ADSO E. GUTIÉRREZ ESPINOZA
Llegué a Victoria para vivir, no tanto para cumplir metas académicas: mi objetivo era estudiar un posgrado en la Universidad de Victoria, que por razones económicas no lo logré. Llegué y la primera fotografía que tomé fue la de un joven sentado con las piernas estiradas y detrás varios tótems, esto era frente al aeropuerto de la ciudad. No sabía nada, era un extranjero en tierras “gélidas” canadienses, aunque llevaba en mi maleta mis sueños y las bendiciones de mi familia y mis amigos; además me sentía tan bien conmigo mismo. Soñaba desde niño vivir en Canadá y al llegar (y a la fecha) la he sentido como propia, mi casa. Tal vez haya quienes me tilden de malinchista por adoptar un país distinto al nativo, pero a estas alturas ya no importa. Tengo razones para llamar mi casa a Canadá, empezando por su cultura, su desarrollo en las artes y sus deportes.
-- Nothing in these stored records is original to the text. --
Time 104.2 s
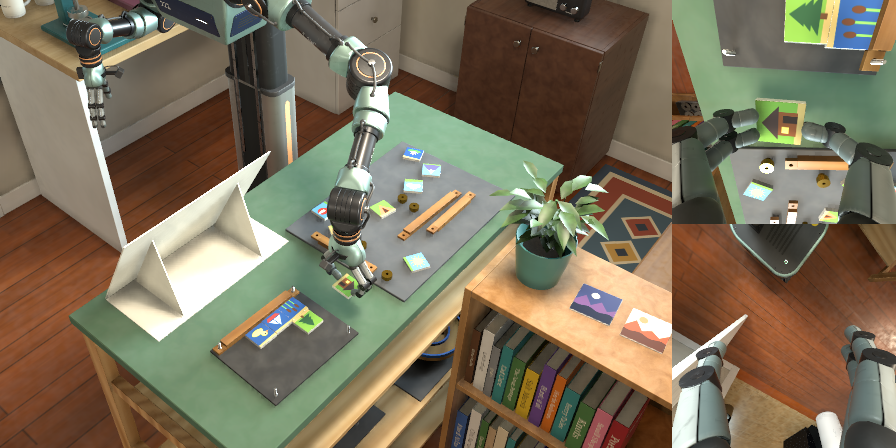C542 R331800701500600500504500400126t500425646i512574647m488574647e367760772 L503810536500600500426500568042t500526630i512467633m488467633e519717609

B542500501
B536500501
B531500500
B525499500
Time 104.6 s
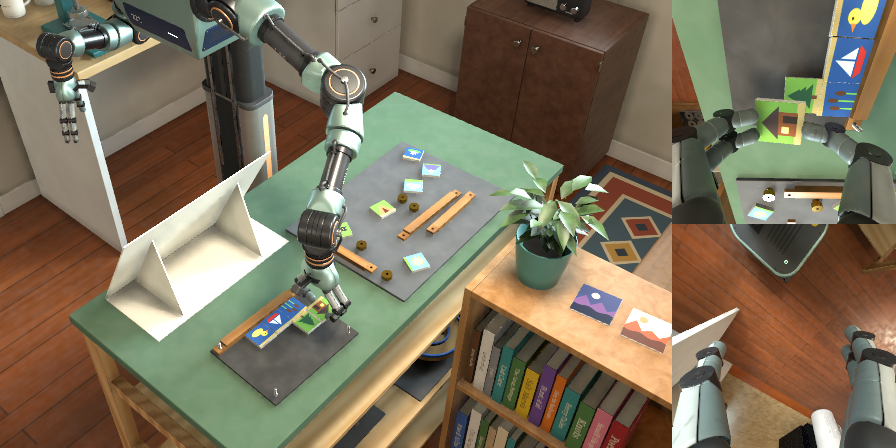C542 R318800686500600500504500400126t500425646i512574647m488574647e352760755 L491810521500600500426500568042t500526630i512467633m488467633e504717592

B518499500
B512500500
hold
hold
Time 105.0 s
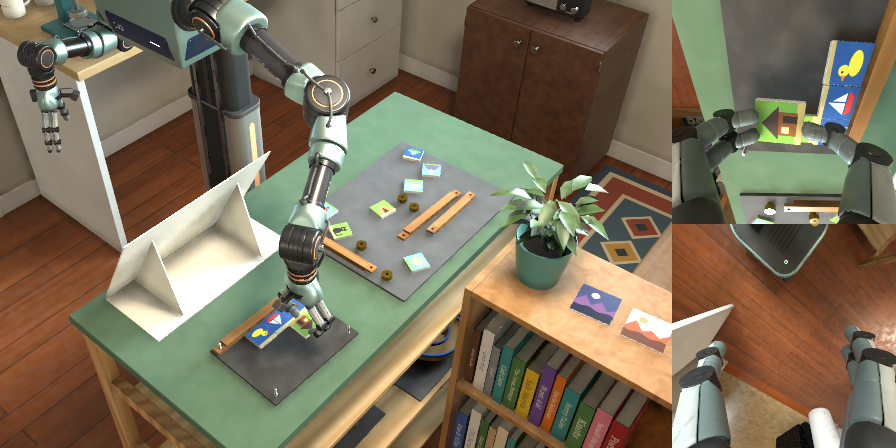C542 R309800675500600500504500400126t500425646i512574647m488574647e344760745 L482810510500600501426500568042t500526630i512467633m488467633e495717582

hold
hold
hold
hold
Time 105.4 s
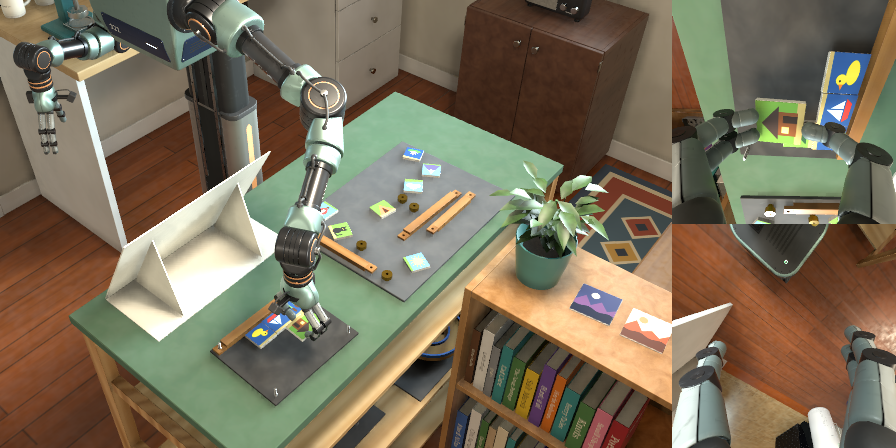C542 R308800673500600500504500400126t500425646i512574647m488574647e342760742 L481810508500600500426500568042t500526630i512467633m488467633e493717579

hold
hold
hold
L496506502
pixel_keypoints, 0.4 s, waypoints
Los primeros días fueron difíciles: conocer una ciudad, aprender su idioma (una cosa es haber aprendido el inglés, a pesar de las deficiencias del sistema educativo zacatecano), saber de sus costumbres, y reconocer las rutas de transporte. Pero poco a poco, casi sin saberlo, fui descubriendo y reconociendo a mi casa, aunque en su momento no sabía que debía dejarla por razones fuera de mi alcance. Después, por tedio, encontré una librería que me parecía un museo: estantes llenos de libros y objetos artísticos, pinturas y música clásica. Un museo al libro ya lo había visto antes: la librería André-a era así, aunque a menor escala y en un pueblo barroco, no tan distinto a Victoria.
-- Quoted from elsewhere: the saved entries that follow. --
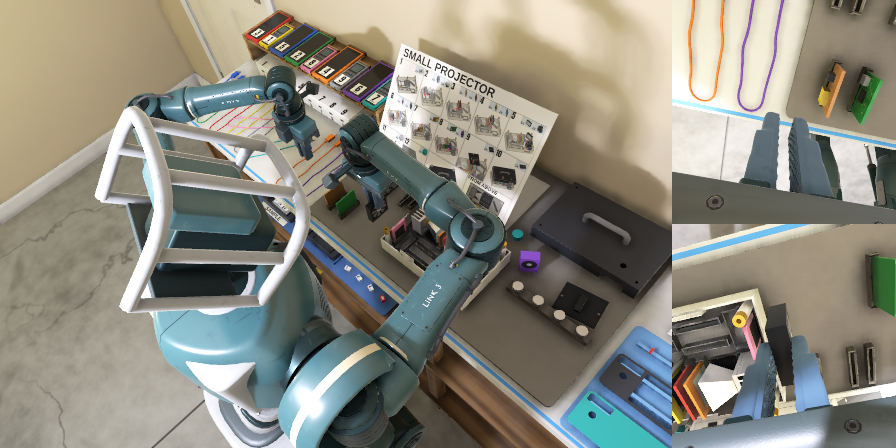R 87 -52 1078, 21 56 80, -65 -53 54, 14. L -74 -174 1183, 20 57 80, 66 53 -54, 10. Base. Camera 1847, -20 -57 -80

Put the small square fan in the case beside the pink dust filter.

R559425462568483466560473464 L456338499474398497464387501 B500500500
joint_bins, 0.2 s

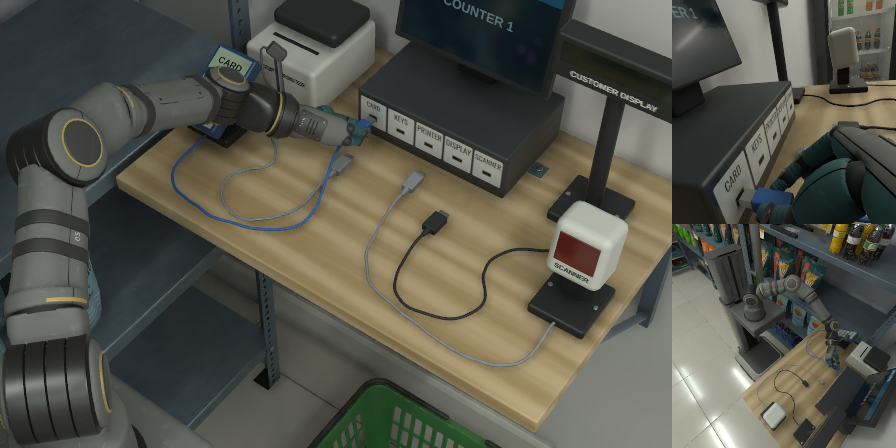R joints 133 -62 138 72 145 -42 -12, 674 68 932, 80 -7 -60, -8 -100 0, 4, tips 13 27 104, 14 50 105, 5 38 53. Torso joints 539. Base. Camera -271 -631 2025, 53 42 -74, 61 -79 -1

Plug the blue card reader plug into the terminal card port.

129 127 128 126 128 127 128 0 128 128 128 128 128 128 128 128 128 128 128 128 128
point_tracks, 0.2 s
La primera vez en Munro’s Books fue peculiar, distinto por la cantidad de ejemplares de distinto calibre, incluso esos libros “chatarra”, que ahora atiborran las distintas ferias nacionales e internaciones del libro. El primer libro que compré fue una edición de bolsillo, sencilla y económica, de Matar a un ruiseñor, que después regalé a Marine Fletcher, mi madre adoptiva ucraniana. El segundo libro fue una antología poética y la biografía de Leonard Cohen, que terminé vendiendo para no pagar una maleta extra en el avión. Esa primera vez me topé con una imagen de una autora “local”, que parecía congelada en el tiempo (una mujer octogenaria con ropa de los años cuarenta). Era Alice Munro.
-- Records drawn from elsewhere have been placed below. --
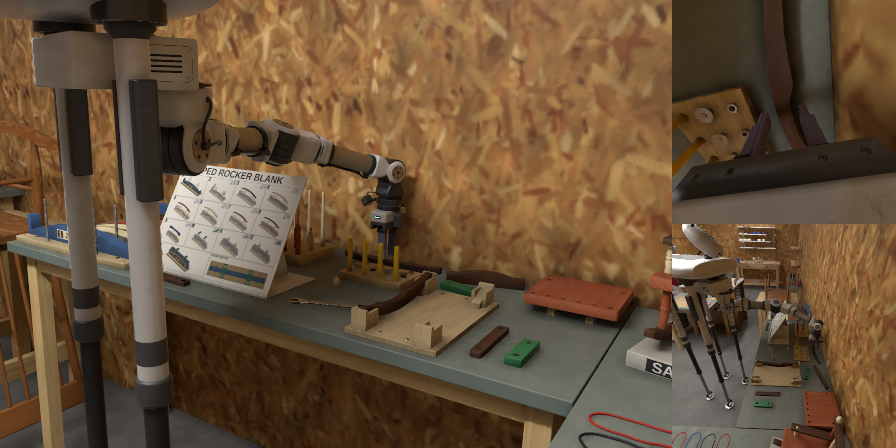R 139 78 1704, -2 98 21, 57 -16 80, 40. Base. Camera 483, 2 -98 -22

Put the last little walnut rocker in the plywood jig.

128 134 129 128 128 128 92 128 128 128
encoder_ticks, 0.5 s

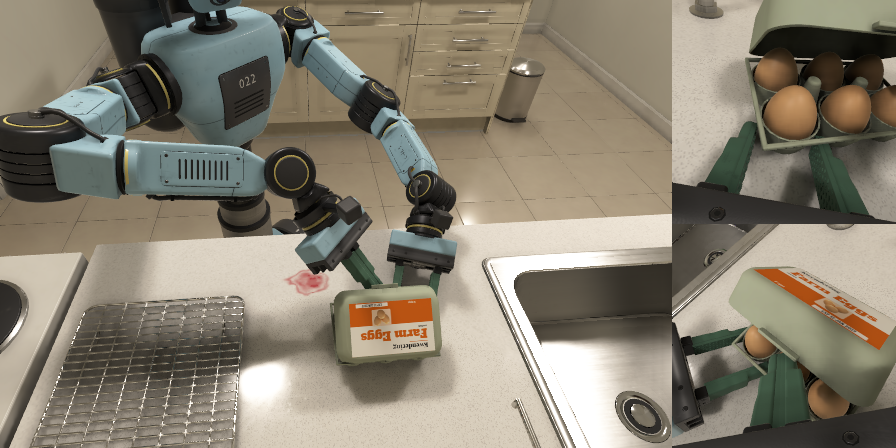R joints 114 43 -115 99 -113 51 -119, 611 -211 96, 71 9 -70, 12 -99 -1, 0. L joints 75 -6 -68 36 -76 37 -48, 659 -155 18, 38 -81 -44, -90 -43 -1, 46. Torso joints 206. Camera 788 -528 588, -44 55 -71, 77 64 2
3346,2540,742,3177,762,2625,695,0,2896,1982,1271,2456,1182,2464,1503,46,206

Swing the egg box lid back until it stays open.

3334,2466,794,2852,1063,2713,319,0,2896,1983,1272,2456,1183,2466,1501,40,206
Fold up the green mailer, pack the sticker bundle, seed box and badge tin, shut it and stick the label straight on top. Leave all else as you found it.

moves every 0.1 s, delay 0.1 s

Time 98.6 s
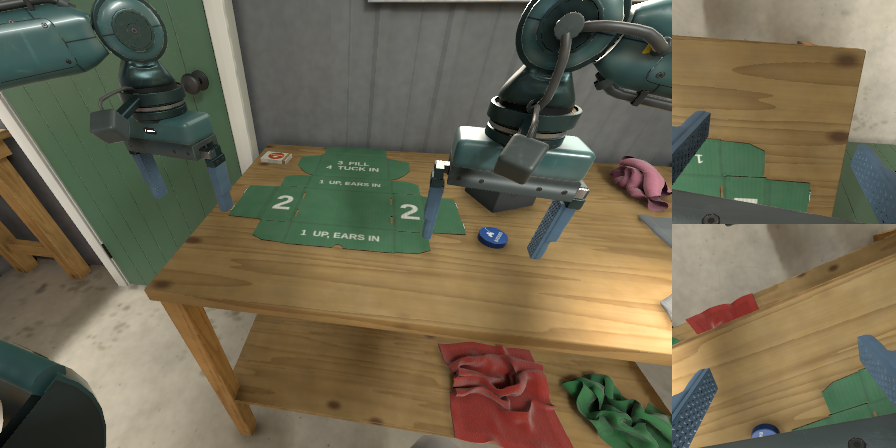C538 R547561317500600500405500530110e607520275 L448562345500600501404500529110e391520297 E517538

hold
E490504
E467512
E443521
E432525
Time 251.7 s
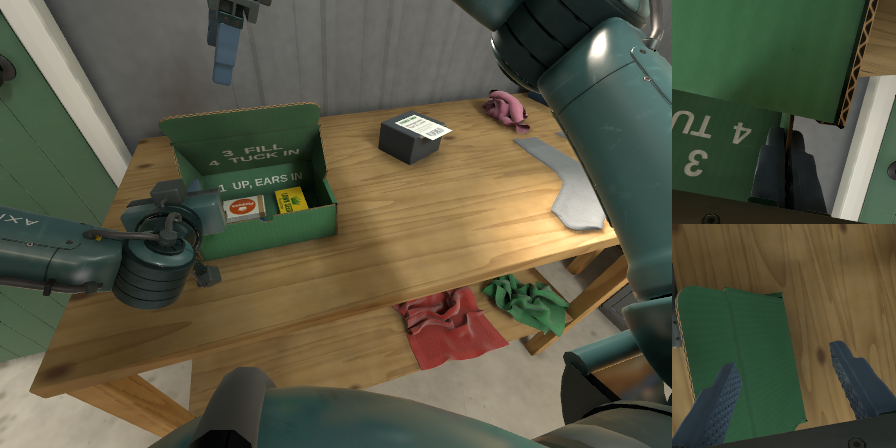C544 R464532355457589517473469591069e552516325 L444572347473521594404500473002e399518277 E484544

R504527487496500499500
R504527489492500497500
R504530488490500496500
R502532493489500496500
Hojeé una pequeña antología, Friend of my Youth, y leí las primeras líneas de su primer cuento y me parecieron estupendas, anoté el título de la obra y me prometí que compraría un ejemplar. Jamás lo hice, pero sí lo leí en la Biblioteca de la Universidad de Victoria. Este interés se debió a que, de algún modo, tenía entre mis manos a una autora que jamás habían estudiado en Letras de Zacatecas (como en su momento ocurrió con Severino Salazar y Orhan Pamuk, también mis autores de cabecera). En ese momento, pasaba por un período de rechazo a mi escritura, me daba asco el material que escribía y los describía con bastante dureza. A raíz de esa sobre exigencia, escribí y reescribí varios cuentos, No hay aves en el nido, El curioso sistema de Karin des Merveilles, Caradrio y Geometría de las pasiones –—están incluidas en mi antología Dum spiro spero y otros cuentos (Eternos Malabares, 2021)— y una novela en clave sobre mi familia (¿es que ya podré publicarla, madre?) y una noveleta sobre mi infancia
Una segunda vez que fui a ese museo del libro, conversé con una de las parientes de Munro (¿hija, nieta?) y le confesé que Friend of Youth me habría estimulado para escribir y tenía muchos miedos sobre mi escritura. Ella me dijo que, irónicamente, Alice acostumbraba a reescribir sus cuentos varias veces, no tanto por un gesto de autocrítica, sino le divertían las posibilidades. Le conté sobre Novus anima, ese maldito cuento que vuelvo cada tanto y no me satisface las versiones, y una extraña ópera espacial que jamás voy a publicar, pero que en algún momento voy a rescatar a su villano (un individuo con la capacidad de cambiarse el rostro, a partir de decorar las sombras de quienes se atraviesan en su camino). Ella insistió en que no me diera por vencido y escribiera tanto como me fuera posible, incluso sobre fiestas y reuniones familiares (¿será prudente escribir sobre cómo mi tía Eva narraba historias de terror y yo debí correr al baño para mudarme de ropa porque había ocurrido un accidente?).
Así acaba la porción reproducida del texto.